Classic e-commerce problem: products have different attributes depending on category. Shirts have size and color. Laptops have RAM and screen size. Books have ISBN and author. Storing all possible attributes in a single table with nullable columns creates a maintenance nightmare.

JSONB handles this elegantly:

CREATE TABLE products (
    id BIGINT GENERATED ALWAYS AS IDENTITY PRIMARY KEY,
    category TEXT NOT NULL,
    name TEXT NOT NULL,
    price_cents INTEGER NOT NULL,
    attributes JSONB NOT NULL DEFAULT '{}',
    created_at TIMESTAMPTZ NOT NULL DEFAULT now()
);

-- Shirts
INSERT INTO products (category, name, price_cents, attributes)
VALUES ('apparel', 'Classic Tee', 2999,
        '{"color": "blue", "sizes": ["S", "M", "L", "XL"], "material": "cotton"}');

-- Laptops
INSERT INTO products (category, name, price_cents, attributes)
VALUES ('electronics', 'ProBook 15', 129999,
        '{"ram_gb": 16, "storage_gb": 512, "cpu": "Intel i7", "display_inches": 15.6}');

-- Index for category-specific queries
CREATE INDEX idx_products_attributes ON products USING GIN (attributes);

-- Find all blue apparel
SELECT name, price_cents
FROM products
WHERE category = 'apparel'
  AND attributes @> '{"color": "blue"}';

-- Find all laptops with at least 16GB RAM
SELECT name, price_cents
FROM products
WHERE category = 'electronics'
  AND (attributes ->> 'ram_gb')::integer >= 16;

Schema-on-Read Configuration

A common use case for document storage: store configuration or settings objects where the schema evolves:

CREATE TABLE app_settings (
    tenant_id BIGINT NOT NULL REFERENCES tenants(id),
    settings JSONB NOT NULL DEFAULT '{}',
    updated_at TIMESTAMPTZ NOT NULL DEFAULT now(),
    PRIMARY KEY (tenant_id)
);

-- Read a specific setting with a default
SELECT COALESCE(settings -> 'notification' ->> 'email_digest_frequency', 'daily')
FROM app_settings
WHERE tenant_id = $1;

-- Update just one setting key
UPDATE app_settings
SET settings = jsonb_set(settings, '{notification, email_digest_frequency}', '"weekly"'::jsonb),
    updated_at = now()
WHERE tenant_id = $1;

Event Sourcing / Audit Logs

Events and audit records often have variable payload structures that are natural to store as JSONB:

CREATE TABLE audit_events (
    id BIGINT GENERATED ALWAYS AS IDENTITY PRIMARY KEY,
    event_type TEXT NOT NULL,
    actor_id BIGINT NOT NULL,
    entity_type TEXT NOT NULL,
    entity_id BIGINT NOT NULL,
    payload JSONB NOT NULL,
    occurred_at TIMESTAMPTZ NOT NULL DEFAULT now()
) PARTITION BY RANGE (occurred_at);

CREATE INDEX idx_audit_events_actor ON audit_events(actor_id, occurred_at DESC);
CREATE INDEX idx_audit_events_entity ON audit_events(entity_type, entity_id, occurred_at DESC);
CREATE INDEX idx_audit_events_payload ON audit_events USING GIN (payload);

-- Find all events where a specific field changed
SELECT * FROM audit_events
WHERE entity_type = 'order'
  AND payload @> '{"changed_fields": ["status"]}';

Mixing Relational and Document Models

The real power of JSONB in Postgres is that you don’t have to choose between relational and document models — you can use both in the same database, with joins between them.

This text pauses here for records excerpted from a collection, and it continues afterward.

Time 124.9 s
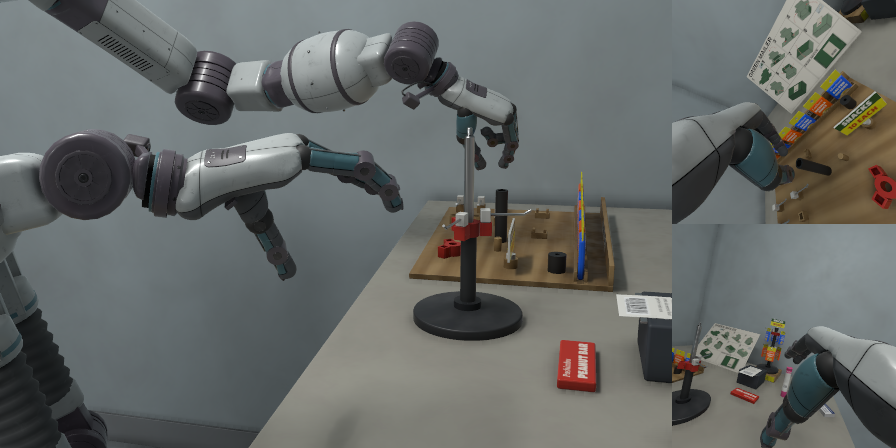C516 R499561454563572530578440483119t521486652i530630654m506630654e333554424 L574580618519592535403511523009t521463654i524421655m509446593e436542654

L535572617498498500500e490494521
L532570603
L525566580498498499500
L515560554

-- A user has a relational identity, but flexible profile data
SELECT
    u.id,
    u.email,
    u.profile ->> 'display_name' AS display_name,
    u.profile ->> 'bio' AS bio,
    count(o.id) AS order_count,
    sum(o.total_cents) AS lifetime_value
FROM users u
LEFT JOIN orders o ON o.user_id = u.id
WHERE u.profile @> '{"newsletter_opted_in": true}'
GROUP BY u.id;

This query joins across relational and JSONB data in a single pass. No data synchronization, no ETL pipeline, no application-layer join. You cannot do this in MongoDB without a separate orders collection and an application-side join.

Postgres vs. MongoDB: An Honest Comparison

Jacob Kaplan-Moss’s claim deserves examination. Where does each tool actually win?

Postgres wins:

  • ACID transactions across multiple documents
  • Joining documents with relational data
  • Rich indexing options (multiple index types, partial indexes, expression indexes)
  • SQL — a query language everyone knows, with window functions, CTEs, aggregates
  • Full-text search alongside documents (Chapter 6)
  • RLS for document-level access control
  • One less database to operate
  • Mature ecosystem of monitoring, backup, and replication tools
  • jsonpath is as expressive as MongoDB’s query language for most operations

MongoDB wins:

  • Horizontal write scaling with sharding (Postgres requires Citus or manual sharding)
  • Schema-less by default — no DDL required to add fields
  • Native document-centric programming model — insert a nested object exactly as your application sees it
  • Aggregation pipeline syntax (some find it more intuitive than SQL for document transformations)
  • Easier to start with if your team doesn’t know SQL
  • Change streams for reactive document subscriptions (logical replication can provide similar capabilities in Postgres, but it’s more complex)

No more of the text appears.